For completeness (and reproducibility), here’s the code that I used to calculate what’s above.

Libraries and data


library(airportr)
library(crosstalk)
library(DT)
library(leaflet)
library(lubridate)
library(rvest)
suppressMessages(library(tidyverse))
library(xml2)

index_page_LHR <- 'https://www.flightsfrom.com/LHR/destinations'
index_page_LGW <- 'https://www.flightsfrom.com/LGW/destinations'

airports_LHR <- read_html(index_page_LHR) %>%
  html_nodes(".airport-content-destination-list-name") %>% 
  html_text() %>% 
  str_trim()

times_LHR <- read_html(index_page_LHR) %>%
  html_nodes(".airport-content-destination-list-time") %>% 
  html_text() %>% 
  str_trim()

airports_LGW <- read_html(index_page_LGW) %>%
  html_nodes(".airport-content-destination-list-name") %>% 
  html_text() %>% 
  str_trim()

times_LGW <- read_html(index_page_LGW) %>%
  html_nodes(".airport-content-destination-list-time") %>% 
  html_text() %>% 
  str_trim()

data <- bind_rows(
  tibble(airports = airports_LHR, times = times_LHR, home = 'LHR'),
  tibble(airports = airports_LGW, times = times_LGW, home = 'LGW')
) %>% 
  arrange(home) %>% 
  group_by(airports) %>% 
  slice(1) %>% 
  ungroup() %>% 
  arrange(airports) %>% 
  rowwise() %>% 
  mutate(
    code = str_extract(airports, '[[:upper:]][[:upper:]][[:upper:]]'),
    position = str_locate_all(airports, '[[:upper:]][[:upper:]][[:upper:]]')
    ) %>% 
  separate(col = times, into = c('split', 'detail'), sep = ": ") %>% 
  separate(col = detail, into = c('hours', 'mins'), sep = "h ") %>% 
  rowwise() %>% 
  mutate(
    mins = as.integer(str_sub(mins, start = 1L, end = -2L)),
    hours = as.integer(hours),
    minutes = (60 * hours) + mins,
    position1 = position[[1]] - 2, 
    position2 = position[[2]] + 2,
    city = str_trim(str_to_lower(str_sub(string = airports, start = 1L, end = position1))),
    country = str_trim(str_to_lower(str_sub(string = airports, start = position2, end = -1L))))

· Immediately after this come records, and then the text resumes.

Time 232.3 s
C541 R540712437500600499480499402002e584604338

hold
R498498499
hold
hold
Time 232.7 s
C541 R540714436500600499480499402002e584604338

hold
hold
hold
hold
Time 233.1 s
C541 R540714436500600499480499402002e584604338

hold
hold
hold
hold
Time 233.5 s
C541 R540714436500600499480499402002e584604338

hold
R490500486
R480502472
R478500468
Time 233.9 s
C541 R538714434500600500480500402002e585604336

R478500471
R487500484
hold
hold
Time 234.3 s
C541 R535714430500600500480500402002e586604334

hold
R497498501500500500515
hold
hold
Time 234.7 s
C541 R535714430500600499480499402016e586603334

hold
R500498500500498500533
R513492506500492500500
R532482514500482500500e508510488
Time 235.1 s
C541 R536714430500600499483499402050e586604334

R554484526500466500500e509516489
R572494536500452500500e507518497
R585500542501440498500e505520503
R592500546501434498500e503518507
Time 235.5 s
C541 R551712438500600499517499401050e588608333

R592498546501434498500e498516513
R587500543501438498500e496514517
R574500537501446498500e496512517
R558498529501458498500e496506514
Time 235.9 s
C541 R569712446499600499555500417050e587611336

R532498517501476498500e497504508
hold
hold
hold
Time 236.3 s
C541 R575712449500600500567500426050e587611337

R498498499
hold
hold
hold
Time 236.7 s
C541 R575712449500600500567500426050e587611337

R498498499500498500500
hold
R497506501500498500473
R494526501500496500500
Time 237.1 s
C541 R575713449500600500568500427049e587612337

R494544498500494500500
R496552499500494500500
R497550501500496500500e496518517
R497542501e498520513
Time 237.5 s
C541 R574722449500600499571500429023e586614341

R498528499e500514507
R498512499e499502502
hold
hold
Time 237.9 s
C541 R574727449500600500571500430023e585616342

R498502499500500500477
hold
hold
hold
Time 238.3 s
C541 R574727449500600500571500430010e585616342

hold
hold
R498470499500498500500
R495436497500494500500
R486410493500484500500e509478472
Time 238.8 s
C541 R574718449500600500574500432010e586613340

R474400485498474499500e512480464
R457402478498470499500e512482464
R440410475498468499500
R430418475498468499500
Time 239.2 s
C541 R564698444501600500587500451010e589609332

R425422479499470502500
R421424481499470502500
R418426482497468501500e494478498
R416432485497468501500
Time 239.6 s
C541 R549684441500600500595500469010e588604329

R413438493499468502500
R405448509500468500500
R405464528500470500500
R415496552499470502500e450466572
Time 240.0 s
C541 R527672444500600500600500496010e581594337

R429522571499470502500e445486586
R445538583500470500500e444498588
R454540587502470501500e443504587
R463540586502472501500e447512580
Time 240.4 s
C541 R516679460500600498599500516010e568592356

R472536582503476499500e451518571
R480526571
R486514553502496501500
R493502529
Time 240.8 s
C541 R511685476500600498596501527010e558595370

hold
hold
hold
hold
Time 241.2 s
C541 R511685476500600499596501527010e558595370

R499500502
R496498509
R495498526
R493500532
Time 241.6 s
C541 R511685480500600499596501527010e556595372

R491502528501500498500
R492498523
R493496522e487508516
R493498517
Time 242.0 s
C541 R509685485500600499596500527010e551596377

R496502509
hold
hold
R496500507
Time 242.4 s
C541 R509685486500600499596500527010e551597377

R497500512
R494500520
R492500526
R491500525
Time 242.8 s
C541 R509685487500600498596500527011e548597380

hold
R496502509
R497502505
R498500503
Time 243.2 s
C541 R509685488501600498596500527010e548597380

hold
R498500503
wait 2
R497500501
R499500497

airport_data <- airportr::airports

output <- data[, c('code', 'city', 'home', 'country', 'minutes')] %>% 
  left_join(airport_data, by = c('code' = 'IATA')) %>% 
  filter(!is.na(ICAO)) %>% 
  rowwise() %>% 
  mutate(
    distance = airport_distance(home, code),
    City = str_to_lower(City), 
    Country = str_to_lower(Country)
    )

# 'GlobalLandTemperaturesByCity.csv' downloaded from https://www.kaggle.com/berkeleyearth/climate-change-earth-surface-temperature-data#GlobalLandTemperaturesByCity.csv

temp_data <- read_csv('GlobalLandTemperaturesByCity.csv') %>% 
  mutate(
    year = year(dt),
    month = month(dt),
    City = str_to_lower(City),
    Country = str_to_lower(Country)
  ) %>% 
  filter(
    year > 2000
    ) %>% 
  group_by(City, Country, month) %>% 
  summarise(temp_av = mean(AverageTemperature, na.rm = TRUE)) %>% 
  ungroup()

overall <- output %>% 
  left_join(temp_data, by = c('city' = 'City', 'country' = 'Country')) %>% 
  select(code, city, country, month, minutes, ICAO, Latitude, Longitude, UTC, distance, temp_av) %>% 
  filter(
    !is.na(temp_av)
    ) %>% 
  mutate(
    minutes = round(minutes, 0),
    temp_av = round(temp_av, 0),
    Latitude = round(Latitude, 2),
    Longitude = round(Longitude, 2),
    month_label = case_when(
      month == 1 ~ "01 - January",
      month == 2 ~ "02 - February",
      month == 3 ~ "03 - March",
      month == 4 ~ "04 - April",
      month == 5 ~ "05 - May",
      month == 6 ~ "06 - June",
      month == 7 ~ "07 - July",
      month == 8 ~ "08 - August",
      month == 9 ~ "09 - September",
      month == 10 ~ "10 - October",
      month == 11 ~ "11 - November",
      month == 12 ~ "12 - December",
      TRUE ~ NA_character_
      )
    ) %>% 
  arrange(code) %>% 
  group_by(country, city, month_label) %>% 
  slice(1) %>% 
  ungroup() %>% 
  arrange(city, month) %>% 
  select(country, city, temp_av, minutes, Longitude, Latitude, month_label)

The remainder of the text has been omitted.